4.ª Apesar de a lei não fazer depender de requerimento das partes a intervenção do Tribunal a dispensar o pagamento do remanescente da taxa de justiça, o Tribunal pode e deve exarar decisão a título oficioso na decisão final do processo, considerando-se que quando o juiz não procede à avaliação e à ponderação dos pressupostos previstos no n.º 7 do artigo 6.º do RCP, omite acto prescrito por lei; e não tendo sido tomada tal decisão por nenhuma das instâncias, tal não obsta a que a decisão seja tomada agora em sede de reclamação de conta, desde que se verifiquem os requisitos legais de que o legislador faz depender a aplicação do regime excepcional de dispensa de pagamento.

5.ª Posto isto, a decisão recorrida deveria ter-se pronunciado sobre o pedido formulado pelas reclamantes da conta, deveria ter analisado e ponderado se os requisitos de que depende a aplicação do regime excepcional previsto no nº 7 do artº 6º do RCP se verificam, ou não, em concreto, no caso em apreço, pelo que, ao ter-se recusado a apreciar a fundamentação do pedido de reclamação da conta, com o argumento de que as instâncias terão ponderado a situação, o que a decisão conclui apenas por mera intuição e não suportada em nenhuma prova documental, a decisão recorrida omitiu pronúncia sobre questão que foi suscitada pelas partes e sobre a qual se deveria ter pronunciado, violando o princípio da garantia de acesso aos tribunais (art.º 2º do CPC).

6.ª No caso sub judice, são imputados às recorrentes os montantes de € 22.974,00 (remanescente da taxa de justiça devida pela apresentação da contestação), de € 11.495,40 (remanescente da taxa de justiça devida pela apresentação de alegações para o Tribunal da Relação) e de € 9.047,40 (remanescente da taxa de justiça devida pela apresentação de alegações para o Supremo Tribunal de Justiça), que perfazem quase 20% do valor dos imóveis em causa na acção.

7.ª Tais montantes são manifestamente incomportáveis para a capacidade contributiva de um cidadão médio, categoria na qual se incluem as ora recorrentes, sendo excessivos e desproporcionados ao trabalho que foi desenvolvido e aos serviços prestados e, por assim ser, inconstitucionais por violação do princípio da proporcionalidade e do direito de acesso à justiça, tal como decidiu, em acórdão recente (421/2013), o Tribunal Constitucional.

8.ª De acordo com a ratio legis da norma prevista no n.º 7 do artigo 6.º do RCP e que emana dos fundamentos expostos pelo legislador no Preâmbulo do Regulamento das Custas Processuais, para apuramento do montante de taxa de justiça devida a final, não há que ter em conta apenas o valor atribuído à acção, mas também a complexidade da causa, porque se assim fosse, em determinados processos, chegar-se-ia ao apuramento de montantes quiçá exorbitantes, quiçá incompatíveis com o trabalho desenvolvido pelo tribunal e quiçá incomportáveis para quem não tem acesso ao apoio judiciário.

9.ª Os serviços prestados e a taxa de justiça cobrada aos cidadãos que recorrem aos tribunais têm que ser correspectivos entre si, não podendo o custo do serviço de justiça aumentar proporcionalmente ao valor da causa, nem ilimitadamente em função deste, sob pena de violação do princípio da proporcionalidade consagrado no artigo 2.º da Constituição da República Portuguesa e do direito de acesso ao direito e aos tribunais acolhido no artigo 20.º do mesmo diploma legal.

10.ª No caso em apreço encontram-se verificados todos os pressupostos previstos no n.º 7 do artigo 6.º do RCP que justificam a dispensa do pagamento do remanescente da taxa de justiça.

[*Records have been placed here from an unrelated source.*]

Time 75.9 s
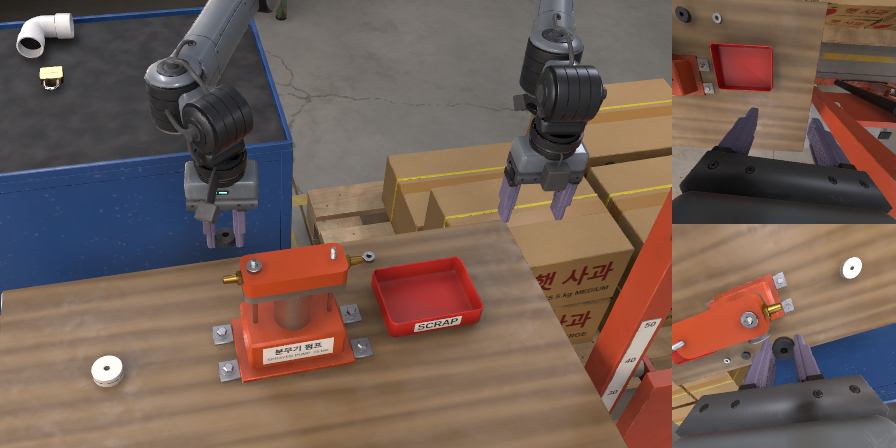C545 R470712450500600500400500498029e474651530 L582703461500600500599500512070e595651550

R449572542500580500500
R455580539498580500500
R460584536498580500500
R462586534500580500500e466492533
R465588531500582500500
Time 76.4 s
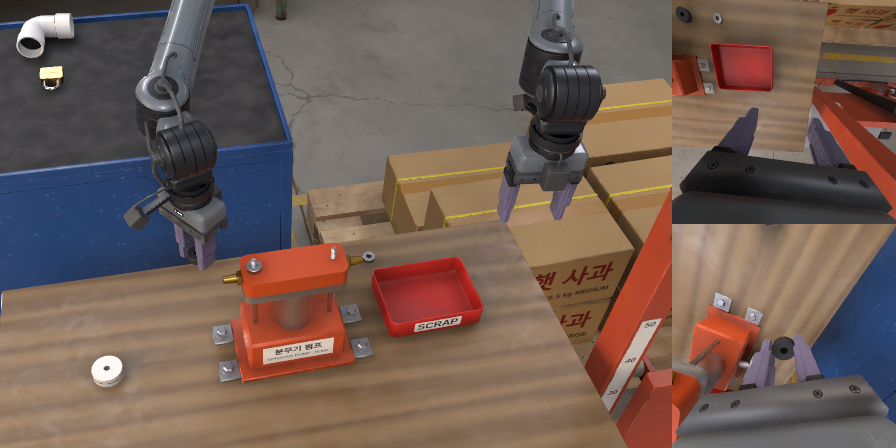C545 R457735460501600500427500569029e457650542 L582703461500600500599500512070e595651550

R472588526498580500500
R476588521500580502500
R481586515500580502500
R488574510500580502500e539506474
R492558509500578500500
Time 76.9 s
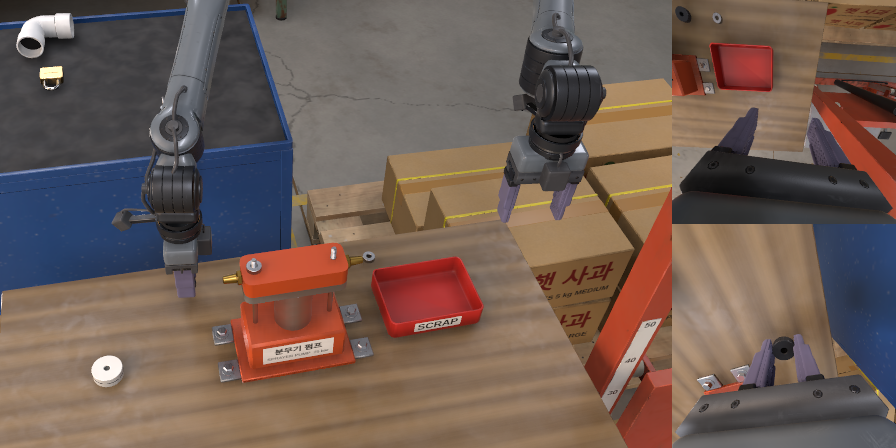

Demonstrando-se.

A) O Autor instaurou a acção pedindo a título principal que fossem declarados nulos diversos negócios de compra e venda, alicerçando a sua pretensão na alegação de que essas vendas dissimulariam doações, por nunca ter recebido qualquer preço e por o preço declarado nas respectivas escrituras ser muito inferior ao valor dos bens alienados.

B) Da factualidade dada como provada não resultou nenhum facto susceptível de integrar os requisitos da simulação, mas sim que os imóveis foram efectivamente vendidos pelo preço declarado, ou seja, pelo preço total de € 266.632,42, valor que o tribunal também considerou como sendo o preço real das vendas efectuadas, vendas essas cuja validade e eficácia foram reconhecidas judicialmente.

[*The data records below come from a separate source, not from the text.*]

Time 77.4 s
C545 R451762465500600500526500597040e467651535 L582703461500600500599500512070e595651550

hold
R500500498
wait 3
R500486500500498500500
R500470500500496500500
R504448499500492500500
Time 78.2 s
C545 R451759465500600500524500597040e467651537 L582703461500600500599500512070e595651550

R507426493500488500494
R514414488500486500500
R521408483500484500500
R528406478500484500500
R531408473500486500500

C) Uma vez que obtiveram ganho de causa, as recorrentes apresentaram ao Autor, atempadamente, a respectiva nota discriminativa e justificativa de custas de parte, através da qual reclamaram o reembolso da quantia total por si despendida no montante de € 7.465,92 (sete mil, quatrocentos e sessenta e cinco euros e noventa e dois cêntimos), referente às quantias efectivamente pagas a título de taxa de justiça e a título de honorários.

D) Na referida nota de custas de parte não foi contabilizado e, consequentemente, reclamado o montante agora apurado de € 43.975,80 (quarenta e três mil, novecentos e setenta e cinco euros e oitenta cêntimos), o qual só foi apresentado a pagamento com a notificação da conta de custas nº 917100010462015, efectuada em 01 de Abril de 2015; porque o Acórdão do STJ transitou em julgado há mais de três anos, e porque não foi efectuada qualquer notificação nos termos do n.º 9 do artigo 14.º do RCP, não podem as recorrentes reclamar agora ao Autor o reembolso do montante de € 43.975,80 em sede de custas de parte, por extemporaneidade.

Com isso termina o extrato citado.